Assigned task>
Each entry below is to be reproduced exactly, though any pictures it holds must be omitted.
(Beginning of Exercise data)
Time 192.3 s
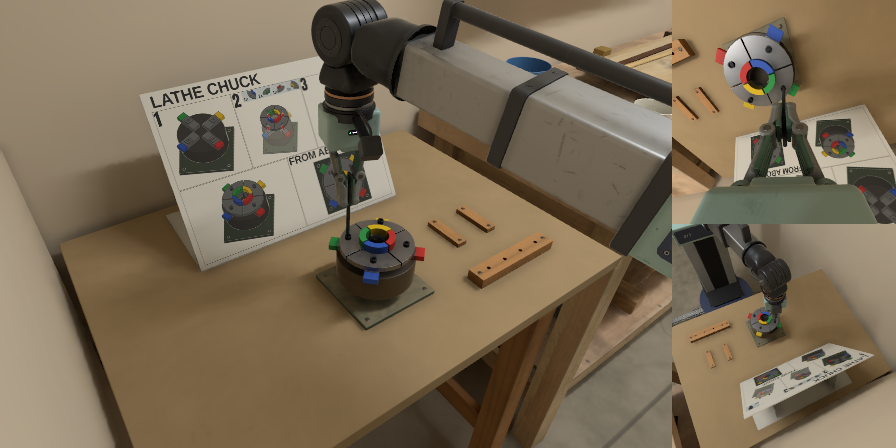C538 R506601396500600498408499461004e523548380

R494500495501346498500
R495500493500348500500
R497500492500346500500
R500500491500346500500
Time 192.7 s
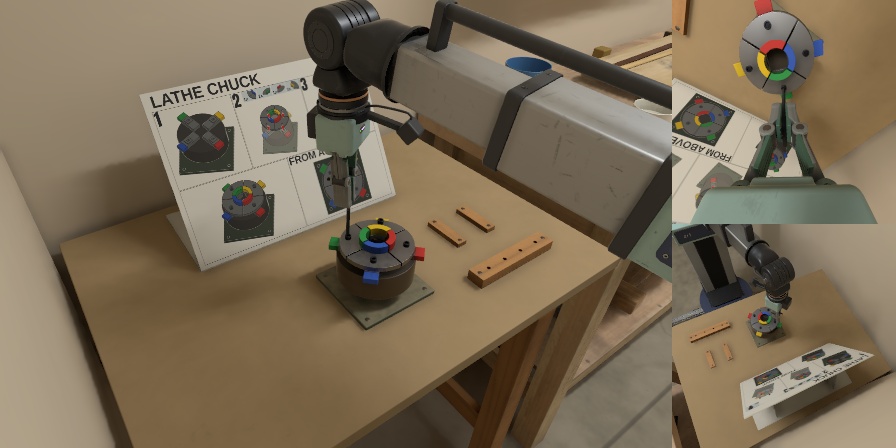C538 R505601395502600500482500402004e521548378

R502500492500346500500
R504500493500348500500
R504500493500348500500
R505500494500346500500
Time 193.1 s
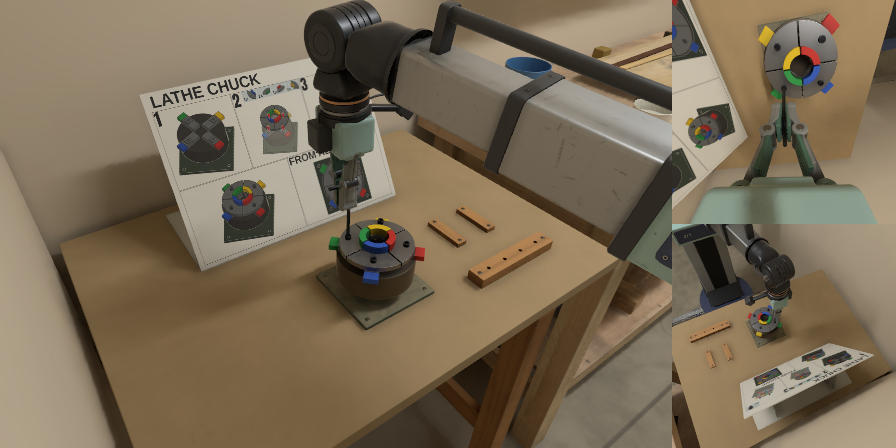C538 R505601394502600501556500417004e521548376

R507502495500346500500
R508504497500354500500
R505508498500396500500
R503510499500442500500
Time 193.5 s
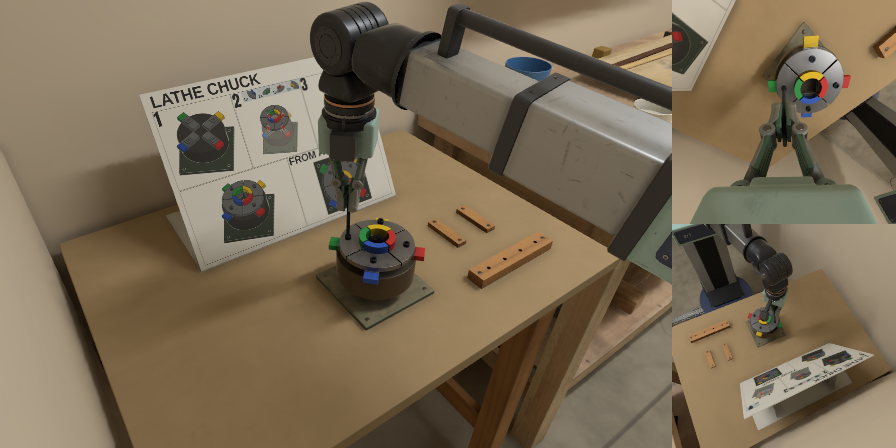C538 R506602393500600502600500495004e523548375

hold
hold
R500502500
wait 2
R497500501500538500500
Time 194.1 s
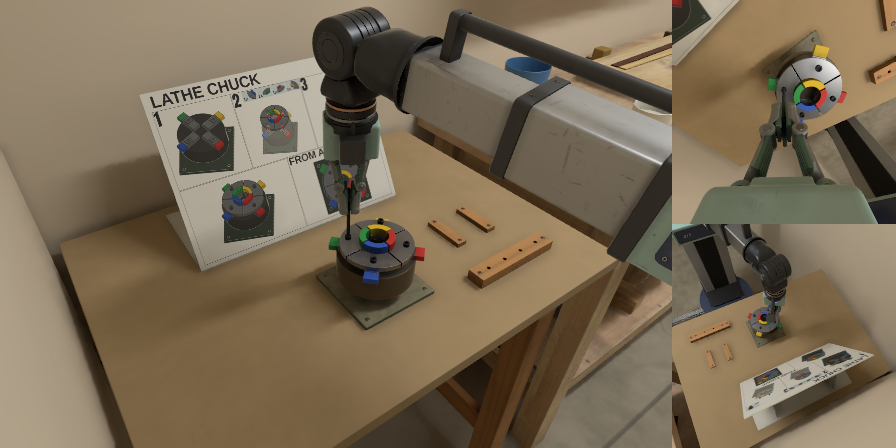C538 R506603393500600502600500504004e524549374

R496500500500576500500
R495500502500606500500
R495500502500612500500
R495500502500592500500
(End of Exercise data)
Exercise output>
Time 192.3 s
C538 R506601396500600498408499461004e523548380

R494500495501346498500
R495500493500348500500
R497500492500346500500
R500500491500346500500
Time 192.7 s
C538 R505601395502600500482500402004e521548378

R502500492500346500500
R504500493500348500500
R504500493500348500500
R505500494500346500500
Time 193.1 s
C538 R505601394502600501556500417004e521548376

R507502495500346500500
R508504497500354500500
R505508498500396500500
R503510499500442500500
Time 193.5 s
C538 R506602393500600502600500495004e523548375

hold
hold
R500502500
wait 2
R497500501500538500500
Time 194.1 s
C538 R506603393500600502600500504004e524549374

R496500500500576500500
R495500502500606500500
R495500502500612500500
R495500502500592500500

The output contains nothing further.